A very nice post, well done!

ReplyDeleteA little advice on formatting:

1) Change the color of the font used to show code. It's difficult to read.

2) Make code boxes with horizontal scrollers instead of wrapping - the wrapping greatly reduces the readability and general niceness of structured Python code.

@Eli: Thanks. I fixed up SyntaxHighlighter -- should look much better now.

ReplyDeleteHow are you getting those "green u-turn symbols" to start each verical line from a word-wrapped statement? Is that its default behavior? Do you know of any text editors that line-wrap a continued statment indented underneat the first? (like I'm guessing yntaxHighlighter does)

ReplyDelete@Anonymous:

ReplyDeleteYeah, it's SyntaxHighlighter doing its job. I don't know of any editors with default behavior like that.

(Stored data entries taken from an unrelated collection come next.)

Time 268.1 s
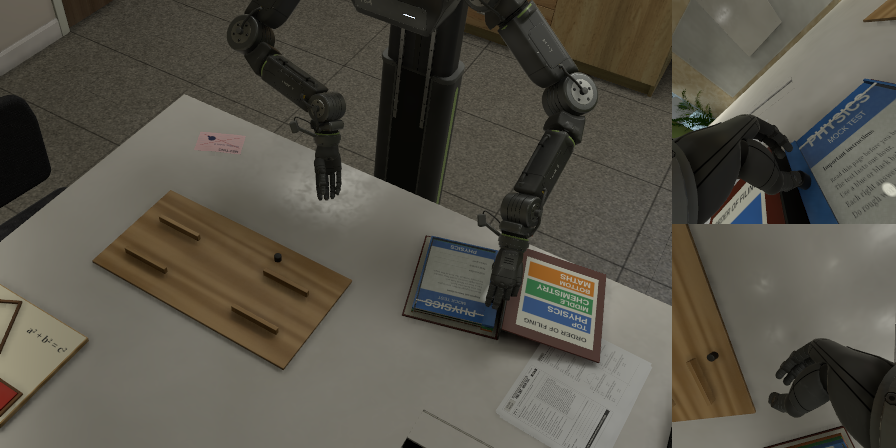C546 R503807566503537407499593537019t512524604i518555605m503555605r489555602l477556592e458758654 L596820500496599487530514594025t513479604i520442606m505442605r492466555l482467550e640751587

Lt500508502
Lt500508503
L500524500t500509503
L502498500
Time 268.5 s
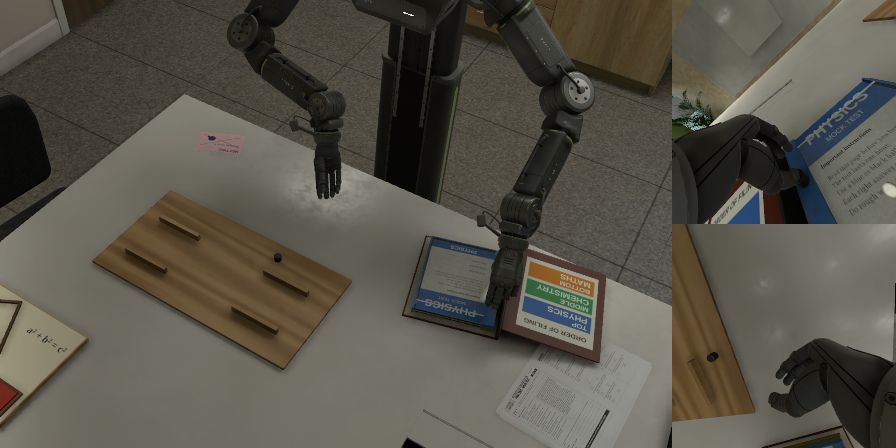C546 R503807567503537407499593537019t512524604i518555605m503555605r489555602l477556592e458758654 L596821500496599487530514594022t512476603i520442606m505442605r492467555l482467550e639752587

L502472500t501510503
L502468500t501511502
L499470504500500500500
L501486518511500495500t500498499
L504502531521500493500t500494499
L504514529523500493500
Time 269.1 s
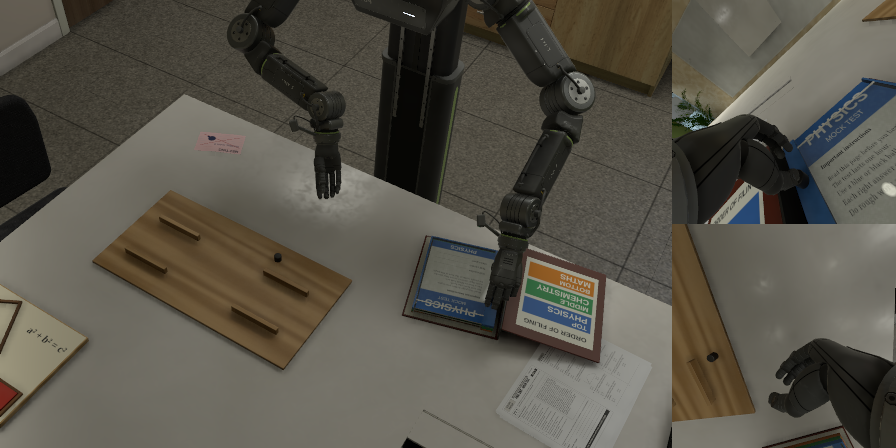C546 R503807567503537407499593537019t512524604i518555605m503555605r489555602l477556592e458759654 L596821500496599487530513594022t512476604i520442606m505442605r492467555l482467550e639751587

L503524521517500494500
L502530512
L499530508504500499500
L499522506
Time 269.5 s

Emacs shows a line-wrap symbol at the end of the line, and wraps to first column, but I suppose there's an Elisp script for it somewhere -- of course, you can always make one for yourself.

Anyways, it would probably be more accessible to just keep code under 80 columns -- much more readable, imho.

you have a nice site. thanks for sharing this site. you can download lots of ebook from here

ReplyDeletehttp://feboook.blogspot.com

Hey Tim,

ReplyDeleteIn case you're interested more reference material, there's a book, "Essentials of Metaheuristics" that discusses GAs and related algorithms.

The author has made it available for free online:

http://cs.gmu.edu/~sean/book/metaheuristics/

@Mart

ReplyDeleteThanks for the tip. I've added it to the list.